I wrote on Power & Market,
Gleason says his bank’s strategic plan includes growing its real estate business “as big as it can be while maintaining discipline.” Catherine Mealor, an analyst at Stifel told Bisnow, “Bank OZK typically takes advantage of those moments when others pull back to step in and do it on their terms,” Mealor said. “It’s been very successful for them.”
Gleason hasn’t changed his story, telling the WSJ, “We have built our portfolio with the goal that it will perform well in adverse conditions, and that discipline has been evident in our recent results.”
For all the talk of lending discipline, concerning OZK’s loans on large real estate projects, the WSJ writes, “Seventeen of the completed projects it committed to finance had vacancy rates of more than 90%, according to Wells Fargo’s Braziler. Nearly two dozen had vacancy rates of more than 50%.”
“We’re thrilled to death to have loans stay on the books longer,” OZK Chief Executive George Gleason told analysts in October (2023), noting higher yields and improving loan-to-value and loan-to-cost ratios.
But now, OZK is looking to diversify its loan portfolio, capping new loan production at $500 million. But it may be too late to put the toothpaste back in the tube. “Even if Bank OZK reaches its targets, it would still have high concentrations of commercial real estate compared with other banks,” wrote Gina Heeb. “[Gleason] has called its commercial real-estate portfolio the most conservative in the industry.

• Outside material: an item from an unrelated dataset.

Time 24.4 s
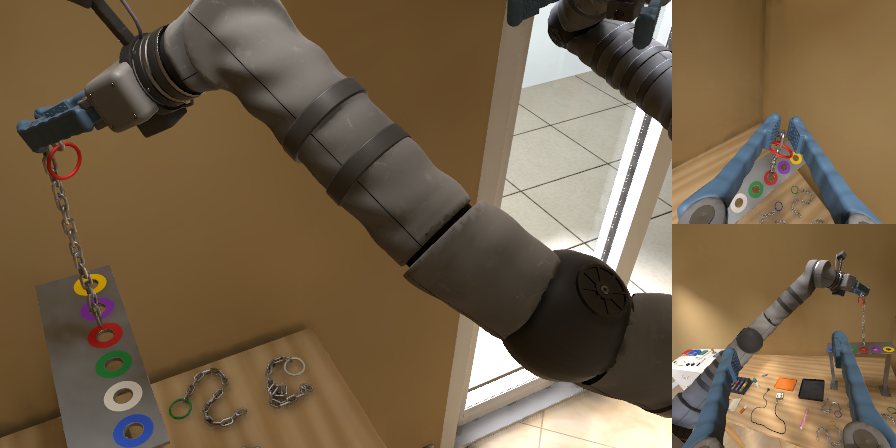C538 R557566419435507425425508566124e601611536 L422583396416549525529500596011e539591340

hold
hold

The bank has sought to take the lowest-risk position on deals and to keep loan amounts low relative to property values.”
Despite being “conservative,” Heeb reports of OZK foreclosing on raw land in a large Chicago project and writing off a third of the loan balance. Bank OZK funded a loan for one eight-story life-sciences office building in the project. It has zero tenants.
To fund its real estate loan growth, Bank OZK is heavily reliant on certificate of deposits for funding, at a much higher cost than demand deposits. These CD deposits are also quick to leave with any sign of trouble.
As for OZK stock, since a Citibank downgrade, short sellers are circling, with short interest now 16.5 percent of the float.
Short sellers will wait through the gradual part, looking to profit suddenly.